18

I have below working code. When i replicate same things on a different data set i get errors :(

#max by values
df <- data.frame(age=c(5,NA,9), marks=c(1,2,7), story=c(2,9,NA))
df

df$colMax <- apply(df[,1:3], 1, function(x) max(x[x != 9],na.rm=TRUE))
df

I tried to do the same on a bigger data and I am getting warnings, why?

maindata$max_pc_age <- apply(maindata[,c(paste("Q2",1:18,sep="_"))], 1, function(x) max(x[x != 9],na.rm=TRUE))

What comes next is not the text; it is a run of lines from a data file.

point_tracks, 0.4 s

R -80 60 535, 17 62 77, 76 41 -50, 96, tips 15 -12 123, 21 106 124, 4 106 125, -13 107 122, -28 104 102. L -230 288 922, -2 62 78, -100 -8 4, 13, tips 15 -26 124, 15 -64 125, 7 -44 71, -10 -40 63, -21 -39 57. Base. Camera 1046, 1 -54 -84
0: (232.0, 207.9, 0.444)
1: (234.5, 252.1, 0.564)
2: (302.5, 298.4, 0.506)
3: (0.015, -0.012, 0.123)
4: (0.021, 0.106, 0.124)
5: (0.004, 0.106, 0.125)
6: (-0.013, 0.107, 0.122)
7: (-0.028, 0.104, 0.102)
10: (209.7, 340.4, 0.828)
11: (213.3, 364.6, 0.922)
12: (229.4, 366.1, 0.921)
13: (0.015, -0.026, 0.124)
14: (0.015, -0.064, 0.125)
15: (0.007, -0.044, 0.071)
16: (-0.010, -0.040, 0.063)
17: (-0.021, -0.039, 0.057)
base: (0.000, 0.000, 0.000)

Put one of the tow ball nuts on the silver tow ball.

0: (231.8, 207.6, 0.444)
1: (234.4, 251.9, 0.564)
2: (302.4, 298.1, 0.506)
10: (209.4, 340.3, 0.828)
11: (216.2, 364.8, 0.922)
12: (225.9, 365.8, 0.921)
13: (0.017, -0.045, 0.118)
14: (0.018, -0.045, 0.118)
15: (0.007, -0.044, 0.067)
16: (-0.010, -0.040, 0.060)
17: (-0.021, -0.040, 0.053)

50: In max(x[x != 9], na.rm = TRUE) :
  no non-missing arguments to max; returning -Inf

in order to understand the problem better I made changes as below, but still getting warnings

maindata$max_pc_age <- apply(maindata[,c(paste("Q2",1:18,sep="_"))], 1, function(x) max(x,na.rm=TRUE))
1: In max(x, na.rm = TRUE) : no non-missing arguments to max; returning -Inf
user2543622
  • 5,760
  • 25
  • 91
  • 159
  • 3
    Can you figure out the problem from the result of `max(numeric(0))`, or do you need more explanation? – joran Jul 01 '14 at 21:52
  • still need help ...I tried class( numeric(0)) and it returned numeric..shouldnt max function work on it? – user2543622 Jul 01 '14 at 21:58
  • 4
    It _is_ working. If a vector has no elements in it, what is the maximum value? You're asking for the max of values that _are not 9 and are not NA_. Apparently sometimes that leaves nothing left. – joran Jul 01 '14 at 21:59
  • @joran: the maximum of nothing is obvious `-Inf`. – Joshua Ulrich Jul 01 '14 at 22:02
  • i tried max(maindata[1,c(paste("Q2",1:18,sep="_"))],na.rm=TRUE) and it returned a value – user2543622 Jul 01 '14 at 22:02
  • got it, how should i change my code if some of the rows contain either 9 or NA? – user2543622 Jul 01 '14 at 22:03
  • Depends on what you think is "correct". You aren't getting an error, just a warning. If you think `-Inf` doesn't make sense for those cases, change them to `NA` after the fact. Or omit those rows entirely. – joran Jul 01 '14 at 22:04
  • I would like max function to return "missing" when a row contain either 9 or NA – user2543622 Jul 01 '14 at 22:05
  • You can't mix character and numeric in a vector. `NA` means "missing" in R. Just change the `-Inf`'s to `NA`. Or just write a longer function with an `if` clause that checks that case first. – joran Jul 01 '14 at 22:09
  • I tried maindata$max_pc_age[maindata$max_pc_age==-Inf]<- "NA" and it solves my problem. do you see any problem with this line of a code? – user2543622 Jul 01 '14 at 22:11
  • 3
    Yes, a big one. Your whole vector will be characters not numbers. – joran Jul 01 '14 at 22:23
  • Got it...but i can work with characters...If you post your comments below I will mark that as accepted answer...thanks for educating me! – user2543622 Jul 03 '14 at 15:43

3 Answers3

18

It seems that the problem has been pointed out in the comments already. Since some vectors contain only NAs, -Inf is reported, which I take from the comments you don't like. In this answer I would like to point out one possible way to tackle the issue, namely to built in a control statement (instead of overwritting -Inf after the fact, which is equally valid). For instance,

 my.max <- function(x) ifelse( !all(is.na(x)), max(x, na.rm=T), NA)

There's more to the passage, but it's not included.